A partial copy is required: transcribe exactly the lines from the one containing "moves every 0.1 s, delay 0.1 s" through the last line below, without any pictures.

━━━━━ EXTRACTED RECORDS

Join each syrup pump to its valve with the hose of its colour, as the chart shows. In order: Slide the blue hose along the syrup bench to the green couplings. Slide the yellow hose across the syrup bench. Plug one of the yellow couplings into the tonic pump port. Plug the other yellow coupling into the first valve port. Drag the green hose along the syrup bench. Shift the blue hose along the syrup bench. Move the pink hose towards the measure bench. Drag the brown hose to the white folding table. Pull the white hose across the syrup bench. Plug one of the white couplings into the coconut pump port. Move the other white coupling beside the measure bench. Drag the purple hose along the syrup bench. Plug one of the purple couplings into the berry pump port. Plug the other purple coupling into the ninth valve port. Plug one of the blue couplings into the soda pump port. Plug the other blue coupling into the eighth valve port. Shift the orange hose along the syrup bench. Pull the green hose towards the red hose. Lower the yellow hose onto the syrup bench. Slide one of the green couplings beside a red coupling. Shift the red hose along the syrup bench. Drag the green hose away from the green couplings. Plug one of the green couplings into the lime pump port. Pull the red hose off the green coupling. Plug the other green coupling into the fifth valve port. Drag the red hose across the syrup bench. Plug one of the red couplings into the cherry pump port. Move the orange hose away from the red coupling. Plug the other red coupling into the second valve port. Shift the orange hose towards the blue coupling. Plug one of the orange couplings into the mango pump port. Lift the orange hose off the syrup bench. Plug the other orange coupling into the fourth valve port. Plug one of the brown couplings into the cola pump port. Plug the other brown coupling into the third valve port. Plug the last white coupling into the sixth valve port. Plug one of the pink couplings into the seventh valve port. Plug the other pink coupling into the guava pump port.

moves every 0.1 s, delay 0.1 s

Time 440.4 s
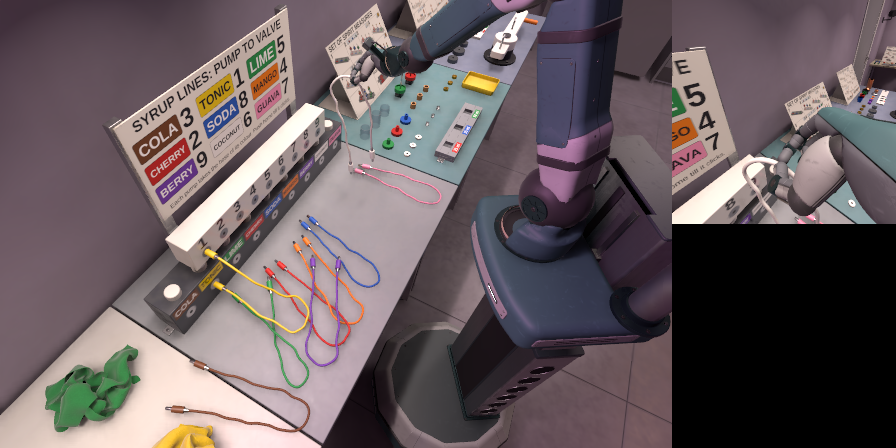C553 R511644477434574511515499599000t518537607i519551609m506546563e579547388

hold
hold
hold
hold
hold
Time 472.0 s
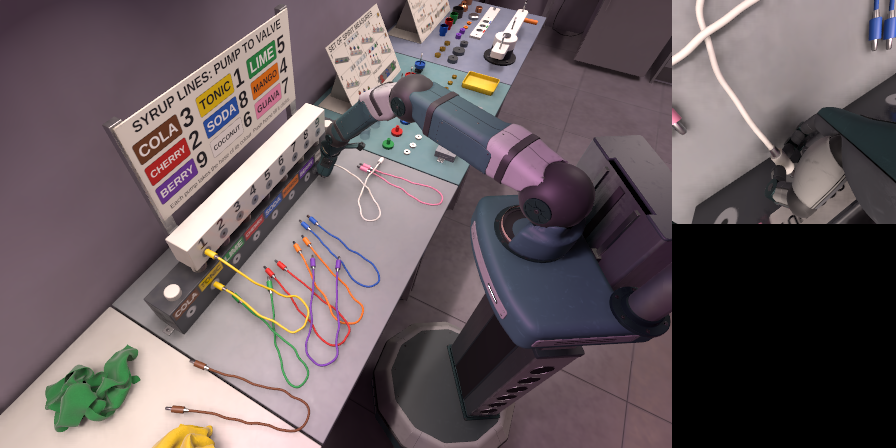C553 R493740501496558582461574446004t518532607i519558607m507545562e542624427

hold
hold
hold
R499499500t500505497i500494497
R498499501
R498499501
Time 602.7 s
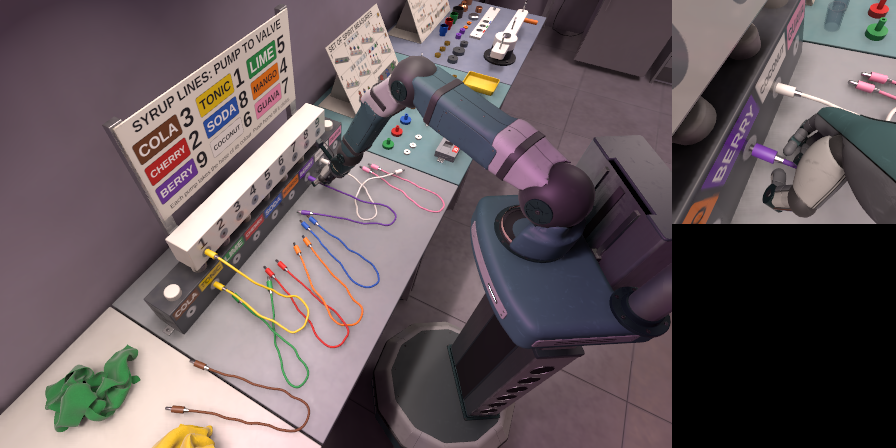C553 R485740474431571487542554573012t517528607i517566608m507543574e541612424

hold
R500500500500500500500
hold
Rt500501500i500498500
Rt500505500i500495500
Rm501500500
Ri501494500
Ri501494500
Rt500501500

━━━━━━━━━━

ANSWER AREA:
moves every 0.1 s, delay 0.1 s

Time 440.4 s
C553 R511644477434574511515499599000t518537607i519551609m506546563e579547388

hold
hold
hold
hold
hold
Time 472.0 s
C553 R493740501496558582461574446004t518532607i519558607m507545562e542624427

hold
hold
hold
R499499500t500505497i500494497
R498499501
R498499501
Time 602.7 s
C553 R485740474431571487542554573012t517528607i517566608m507543574e541612424

hold
R500500500500500500500
hold
Rt500501500i500498500
Rt500505500i500495500
Rm501500500
Ri501494500
Ri501494500
Rt500501500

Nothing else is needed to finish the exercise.